I keep wishing a reporter would ask Trump whether, when he tells a lie, he realizes that he’s lying or thinks that he’s telling the truth. I wished Biden had asked him that in the last debate.

It doesn’t take much editing to put Trump into some of those old jokes. In one favorite of politically irreverent Russians, Stalin, Khrushchev, and Brezhnev are on the train to communism when it grinds to a halt. When it does not move again, Stalin orders the crew taken out and shot. That done, the train still doesn’t go. So Khrushchev orders the crew rehabilitated posthumously. Still, the train doesn’t move. So Stalin and Khrushchev turn to Brezhnev. He pulls down the shades and says, “Now let’s pretend the train is moving.”

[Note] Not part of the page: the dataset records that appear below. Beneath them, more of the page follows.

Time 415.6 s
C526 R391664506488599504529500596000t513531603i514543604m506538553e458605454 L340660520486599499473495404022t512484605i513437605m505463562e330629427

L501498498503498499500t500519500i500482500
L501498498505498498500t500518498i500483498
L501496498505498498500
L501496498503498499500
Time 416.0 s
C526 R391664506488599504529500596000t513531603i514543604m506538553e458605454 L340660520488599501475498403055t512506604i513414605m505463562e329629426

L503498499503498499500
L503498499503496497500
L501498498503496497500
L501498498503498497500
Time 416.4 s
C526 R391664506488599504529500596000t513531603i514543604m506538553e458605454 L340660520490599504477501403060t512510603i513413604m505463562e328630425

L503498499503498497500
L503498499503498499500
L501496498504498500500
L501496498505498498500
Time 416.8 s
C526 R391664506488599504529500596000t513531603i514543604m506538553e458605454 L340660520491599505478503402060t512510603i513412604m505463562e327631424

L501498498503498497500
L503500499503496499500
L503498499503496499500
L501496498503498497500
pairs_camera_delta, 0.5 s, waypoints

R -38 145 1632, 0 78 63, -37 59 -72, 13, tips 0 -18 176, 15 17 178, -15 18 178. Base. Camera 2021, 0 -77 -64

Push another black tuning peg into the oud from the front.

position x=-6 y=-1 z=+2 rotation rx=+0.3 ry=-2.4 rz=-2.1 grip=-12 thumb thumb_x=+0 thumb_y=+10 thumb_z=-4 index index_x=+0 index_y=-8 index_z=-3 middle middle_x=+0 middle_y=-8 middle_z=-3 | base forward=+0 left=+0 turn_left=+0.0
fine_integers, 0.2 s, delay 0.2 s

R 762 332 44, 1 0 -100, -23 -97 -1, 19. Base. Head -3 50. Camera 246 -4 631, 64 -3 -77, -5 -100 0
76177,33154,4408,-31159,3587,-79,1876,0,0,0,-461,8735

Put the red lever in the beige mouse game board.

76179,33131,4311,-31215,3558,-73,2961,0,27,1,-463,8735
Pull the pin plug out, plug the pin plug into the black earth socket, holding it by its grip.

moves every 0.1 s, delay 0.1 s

As Peter Baker writes in The New York Times, “Born amid made-up crowd size claims and ‘alternative facts,’ the Trump presidency has been a factory of falsehood from the start, churning out distortions, conspiracy theories and brazen lies at an assembly-line pace that has challenged fact-checkers and defied historical analogy.” The same was true in the Soviet Union, except that in the communist dictatorship, joke-telling needed a sanctuary, often around the kitchen table, secure among trusted family and friends.   

We have not come to that in the United States, mercifully, where the safety valves of humor are very public, and the release of laughter spews out daily from professional comedians and amateur Americans alike. Still, it’s distressing how smoothly Trump’s dissembling can be slid into Russians’ lampoons of their Soviet government’s pompous spins into unreality. Let’s end with this one:

At a medical conference, three doctors compared notes.

“I treated a patient for pneumonia, and he died of cancer,” confessed a physician from France.

“That’s funny,” admitted an American. “I treated a patient for cancer, and he died of pneumonia.”

The two looked expectantly at their Russian colleague, who straightened, puffed out his chest defensively, and declared: “Gentlemen, when we treat a patient for a disease, he dies of that disease!”